Ebook Deals Today is a place where authors can feature their bargain ebooks, so you can go there to get daily deals. All ebooks will have at least half a dozen positive reviews on Amazon and be $6.99 or less. So check it out if you’re looking for a good deal on a good read. You can follow the site at @ebookdeals2day on twitter.
Then I spent a couple of hours today updating the ebook files for The Chosen to reflect the revisions the book has gone through. I once again worked with Lynn O’Dell and her team of editor ninjas at Red Adept Editing Services to clean up tense issues, word choice issues, repetition issues and mommy issues. Okay, they didn’t really help me with mommy issues. That’s what tequila is for. But if you haven’t read The Chosen, I now once again recommend it. I’ve spent a lot of time with those people recently, and I like them again. They’re fun. It’s worth a read.

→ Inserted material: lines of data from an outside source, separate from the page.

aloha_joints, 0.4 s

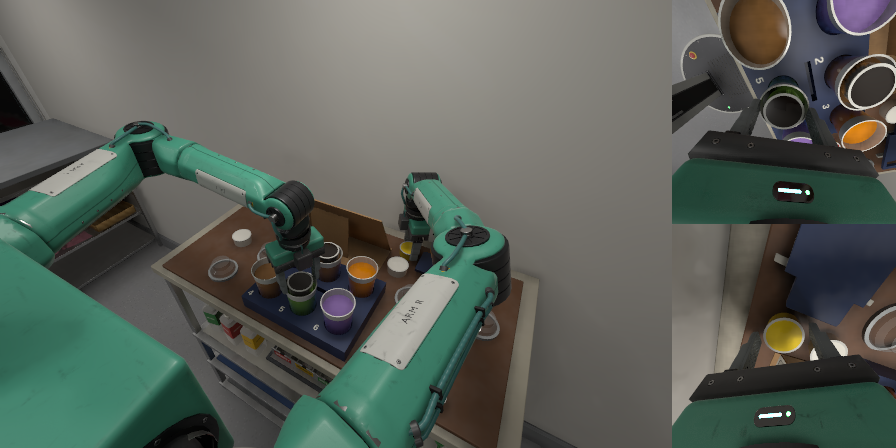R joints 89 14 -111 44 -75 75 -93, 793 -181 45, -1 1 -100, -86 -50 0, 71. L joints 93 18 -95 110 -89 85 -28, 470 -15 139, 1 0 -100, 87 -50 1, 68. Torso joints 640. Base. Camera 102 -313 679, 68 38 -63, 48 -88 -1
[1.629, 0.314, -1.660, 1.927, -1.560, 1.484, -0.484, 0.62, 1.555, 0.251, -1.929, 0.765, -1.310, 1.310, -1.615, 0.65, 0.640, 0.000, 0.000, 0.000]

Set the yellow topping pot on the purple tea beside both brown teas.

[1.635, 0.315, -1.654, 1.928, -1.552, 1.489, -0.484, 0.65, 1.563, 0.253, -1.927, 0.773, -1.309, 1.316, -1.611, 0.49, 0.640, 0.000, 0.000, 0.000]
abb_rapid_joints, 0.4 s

Once I got that done, I reformatted the print edition of Hard Day’s Knight and got it uploaded. I’m down to just three hard copies left with the old cover, so I wanted to repaginate the whole thing and get copies with the new cover on it for my December signings. We’ll see how that works out. Tomorrow I’ll probably spend some time doing the same thing to Back in Black. I have a lot of copies of that one on hand, but when people look at the big canvas print of my new HDK cover, and the Knight Moves cover, they want Back in Black with the new cover. So I might be having a paperback sale here on the site after Thanksgiving. Keep your eyes open!

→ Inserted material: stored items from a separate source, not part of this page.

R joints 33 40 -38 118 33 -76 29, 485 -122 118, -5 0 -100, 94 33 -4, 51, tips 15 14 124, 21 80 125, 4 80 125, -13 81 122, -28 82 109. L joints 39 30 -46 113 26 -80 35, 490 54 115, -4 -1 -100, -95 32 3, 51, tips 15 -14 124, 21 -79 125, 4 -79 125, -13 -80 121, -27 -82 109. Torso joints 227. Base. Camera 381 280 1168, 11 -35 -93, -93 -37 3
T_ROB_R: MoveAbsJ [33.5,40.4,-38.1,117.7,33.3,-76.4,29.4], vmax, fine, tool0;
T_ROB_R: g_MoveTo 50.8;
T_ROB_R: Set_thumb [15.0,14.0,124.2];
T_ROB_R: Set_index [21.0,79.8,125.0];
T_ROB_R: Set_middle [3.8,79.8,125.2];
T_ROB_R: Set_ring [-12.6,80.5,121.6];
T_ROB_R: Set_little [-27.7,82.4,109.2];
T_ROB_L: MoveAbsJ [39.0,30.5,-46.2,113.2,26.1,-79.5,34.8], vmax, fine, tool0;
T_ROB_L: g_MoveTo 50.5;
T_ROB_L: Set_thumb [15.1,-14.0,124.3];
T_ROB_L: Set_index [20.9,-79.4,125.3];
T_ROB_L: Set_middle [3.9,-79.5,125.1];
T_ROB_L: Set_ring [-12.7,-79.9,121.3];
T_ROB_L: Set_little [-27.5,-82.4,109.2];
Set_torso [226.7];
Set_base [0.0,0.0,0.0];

by john | Oct 26, 2011 | Fiction, Return to Eden, Writing
Aside from being a killer book cover, it might help to know a little about the book, huh?
Genesis is the first volume of the Return to Eden trilogy. Unlike The Black Knight Chronicles, which is an open-ended series of stand-alone stories featuring the same characters in a string of related, but largely unconnected adventures, Return to Eden will be a traditional trilogy. It’s a three-book story, then we’re done.
The story centers on 17-year-old Christin Kinsey, her brother Matt, and the group of survivors they assemble in their journey. In the aftermath of an EMP (electro-magnetic pulse) attack, everything with a computer chip is fried, effectively throwing the world back a century in our technology. Most cars don’t work, most household appliances don’t work, and even if they did, there’s no electricity to power them. There’s no TV, no internet, no game consoles, no cell phones and no iPods.
Sounds like Hell for Teenagers, doesn’t it?
Well it gets worse. Not only do the teens have to learn how to survive in a world suddenly devoid of most of the creature comforts we’ve grown up with, but the basics of civilization start to erode with the infrastructure. Small-town sheriffs become more like feudal lords than law enforcement officers.
And then there’s the odd little fact that everyone between 13 and 20 seems to have suddenly developed superpowers. With the interference from technology gone, people are able to touch magic again, old, elemental magic. But only if you’re young enough, or open enough, to believe. So now the adults are acting like the kids in Lord of the Flies while a bunch of super-powered teenagers try to stay alive.
And all Christin really wants to do is make sure her mom is safe.
That’s a brief rundown on Genesis and the whole Return to Eden series. Available 11.11.11 wherever books are sold.